We investigated both the virtqueue_is_broken() path and the
virtio config status register path. Neither works in our
scenario, for the reasons explained below.

>> The crash dump from the actual failure confirms the exact deadlock
>> scenario:
>>
>> Core 3 holds outvq_lock and spins forever in virtqueue_get_buf waiting
>> for the host to consume the buffer:
>>
>> virtqueue_get_buf
>> __send_to_port
>> put_chars
>> hvc_push
>> hvc_write
>> n_tty_write
>>   <- writev() syscall
> 
> This current loop here is
> 
>         while (!virtqueue_get_buf(out_vq, &len)
>                 && !virtqueue_is_broken(out_vq))
>                 cpu_relax();
> 
> which looks like the virtqueue_is_broken() check is meant to
> catch this exact case. Do you know why this does not break
> out of the loop after crosvm tears down the virtio-console
> device?
> 
virtqueue_is_broken() only reads the guest-side vq->broken
flag, which is set either by virtio_break_device() or by a
failed virtqueue_notify() kick. Neither happens here:

- When the host VMM exits, it does so as a pure userspace
  process termination. No PCI interrupt or notification is
  sent to the guest, so virtio_break_device() is never
  called from the guest side.
- __send_to_port() runs with IRQs disabled and outvq_lock
  held. Even if the host were to send a config change
  interrupt, it cannot be delivered in this context, so the
  async chain virtio_config_changed() -> config_intr()
  -> virtio_break_device() is completely blocked.

As a result, vq->broken remains false forever and the loop
never exits.

>> Core 0 has a watchdog bark ISR fire and attempts printk, holds the
>> console lock, but spins on _raw_spin_lock_irqsave waiting to acquire
>> outvq_lock:
>>
>> queued_spin_lock_slowpath
>> _raw_spin_lock_irqsave
>> __send_to_port
>> put_chars
>> hvc_console_print
>> console_flush_all
>> console_unlock
>> vprintk_emit
>>   <- printk (watchdog bark handler)
> 
> My first thought here was that __send_to_port() should perhaps
> release the lock during the while() loop, which should avoid
> blocking the other threads on the spin_lock_irqsave() but
> would not avoid blocking on the loop.
> 
Releasing the lock during the spin would unblock other CPUs
waiting on outvq_lock (e.g. the watchdog bark handler trying
to printk). However it does not fix the root issue — the CPU
holding the lock would still spin forever. It also introduces
a TOCTOU race: another thread could modify the port or queue
state between the unlock and re-lock. The timeout avoids both
problems by bounding the spin duration without releasing the
lock.

>> The 200 ms timeout is intended as a minimal, targeted workaround to prevent
>> the watchdog bite in our specific scenario. We are open to suggestions on a
>> better long-term approach.
> 
> Not sure how to do it, but I think finding a way to call
> virtio_break_device() at the point the host device goes away is
> the best solution here. Ideally there would just be a notification
> from the host, but since __send_to_port() may be called with
> interrupts disabled and may be running on the only CPU, that
> would still be unreliable.
> 
> Maybe there is a way for virtio_console to read a status
> register in the virtio config that tells it whether the
> host has turned it off? I was thinking vdev->config->get_status(vdev)
> but that seems to only get updated by the guest.
> 
>       Arnd

We checked this. In our host VMM implementation,
VIRTIO_CONFIG_S_NEEDS_RESET is never set on the teardown
path — the device simply stops responding without updating
any status register. So polling vp_modern_get_status()
inside the spin loop would not help here.

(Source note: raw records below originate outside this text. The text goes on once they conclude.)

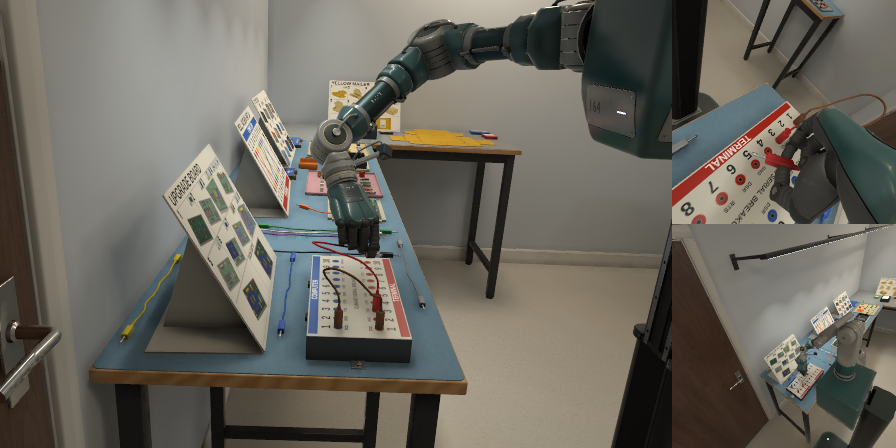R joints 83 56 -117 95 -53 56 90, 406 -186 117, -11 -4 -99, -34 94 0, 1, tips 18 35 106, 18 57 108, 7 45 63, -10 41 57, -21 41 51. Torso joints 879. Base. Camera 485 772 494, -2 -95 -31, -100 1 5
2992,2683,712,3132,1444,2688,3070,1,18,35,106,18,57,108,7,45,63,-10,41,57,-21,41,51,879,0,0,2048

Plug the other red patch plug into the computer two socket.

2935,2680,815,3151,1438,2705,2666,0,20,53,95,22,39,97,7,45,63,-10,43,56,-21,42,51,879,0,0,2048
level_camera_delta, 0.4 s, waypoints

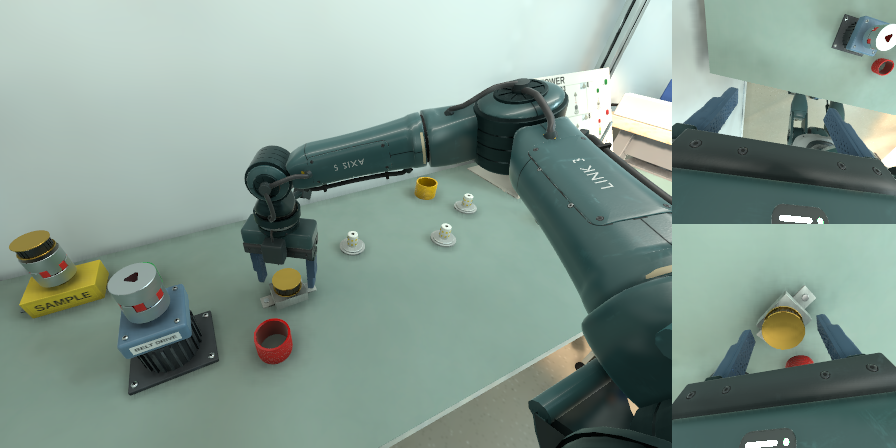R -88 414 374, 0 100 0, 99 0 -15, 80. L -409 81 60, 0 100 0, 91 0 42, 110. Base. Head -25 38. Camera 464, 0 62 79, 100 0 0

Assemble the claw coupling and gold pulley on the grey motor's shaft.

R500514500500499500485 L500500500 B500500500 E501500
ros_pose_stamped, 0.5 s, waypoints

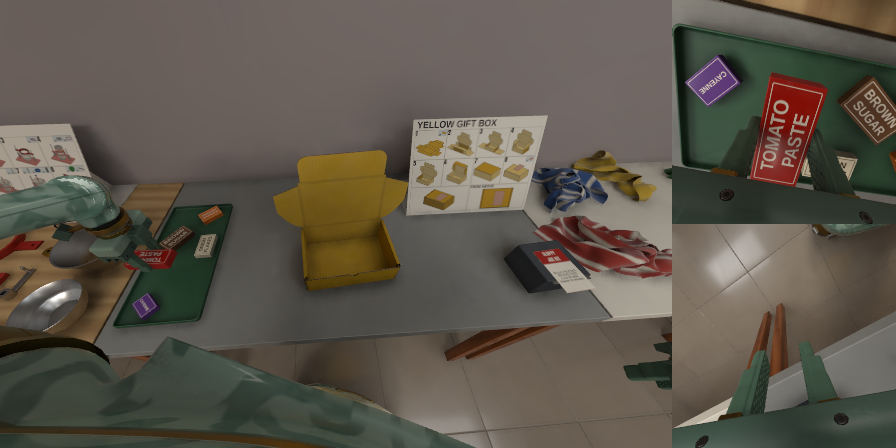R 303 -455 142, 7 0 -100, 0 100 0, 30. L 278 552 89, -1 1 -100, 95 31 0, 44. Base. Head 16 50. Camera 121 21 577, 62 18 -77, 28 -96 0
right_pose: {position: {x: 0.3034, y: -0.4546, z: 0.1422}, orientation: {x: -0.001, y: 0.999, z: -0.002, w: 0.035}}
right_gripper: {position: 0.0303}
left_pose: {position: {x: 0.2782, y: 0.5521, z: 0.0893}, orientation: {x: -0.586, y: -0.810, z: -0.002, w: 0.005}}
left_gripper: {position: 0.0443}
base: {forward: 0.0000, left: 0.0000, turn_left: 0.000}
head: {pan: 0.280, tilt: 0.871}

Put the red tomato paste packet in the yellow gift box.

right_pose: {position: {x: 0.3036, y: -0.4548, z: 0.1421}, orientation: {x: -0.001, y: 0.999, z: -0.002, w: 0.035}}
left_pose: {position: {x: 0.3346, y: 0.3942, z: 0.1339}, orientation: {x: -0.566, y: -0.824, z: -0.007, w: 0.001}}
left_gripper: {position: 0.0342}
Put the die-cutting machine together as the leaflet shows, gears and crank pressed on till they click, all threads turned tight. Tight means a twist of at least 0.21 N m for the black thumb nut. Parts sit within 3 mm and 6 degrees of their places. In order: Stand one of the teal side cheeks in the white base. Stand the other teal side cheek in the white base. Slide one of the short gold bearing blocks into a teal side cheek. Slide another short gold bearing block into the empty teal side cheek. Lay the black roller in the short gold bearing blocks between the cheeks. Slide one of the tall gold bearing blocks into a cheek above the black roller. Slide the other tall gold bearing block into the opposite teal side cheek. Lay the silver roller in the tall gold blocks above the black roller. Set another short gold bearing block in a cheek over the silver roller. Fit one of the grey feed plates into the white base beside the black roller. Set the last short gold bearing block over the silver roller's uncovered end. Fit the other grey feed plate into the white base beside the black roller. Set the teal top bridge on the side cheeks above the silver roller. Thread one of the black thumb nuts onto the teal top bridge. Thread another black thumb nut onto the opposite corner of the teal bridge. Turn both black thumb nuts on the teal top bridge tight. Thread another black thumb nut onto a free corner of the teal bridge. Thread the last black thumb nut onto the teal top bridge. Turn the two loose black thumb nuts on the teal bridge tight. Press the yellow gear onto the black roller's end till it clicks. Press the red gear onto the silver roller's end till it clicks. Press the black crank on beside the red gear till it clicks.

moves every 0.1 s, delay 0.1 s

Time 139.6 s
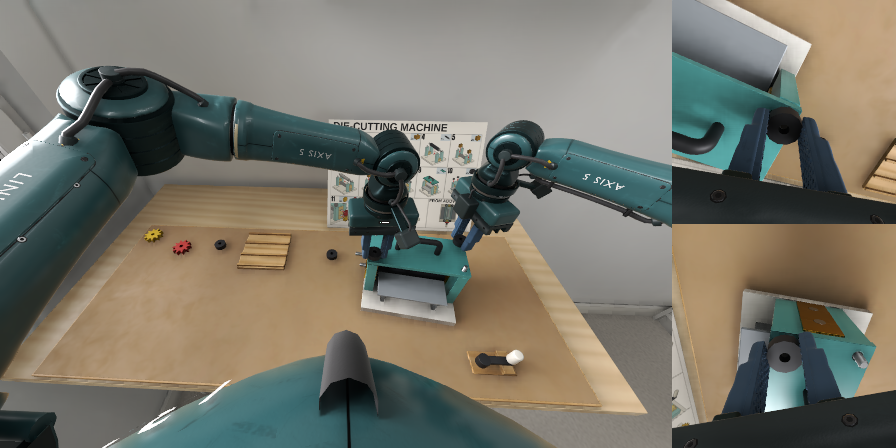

We agree that the ideal long-term fix is for the host to
trigger virtio_break_device() via a clean PCI hot-unplug
sequence, but that is not possible in a crash or forced
reboot scenario.

The 200ms value is chosen to be well above normal host
response time (microseconds) to avoid false positives, while
remaining well below the watchdog bark-to-bite window
(3 seconds) to ensure all CPUs can exit the loop and complete
the bark handler before a bite occurs.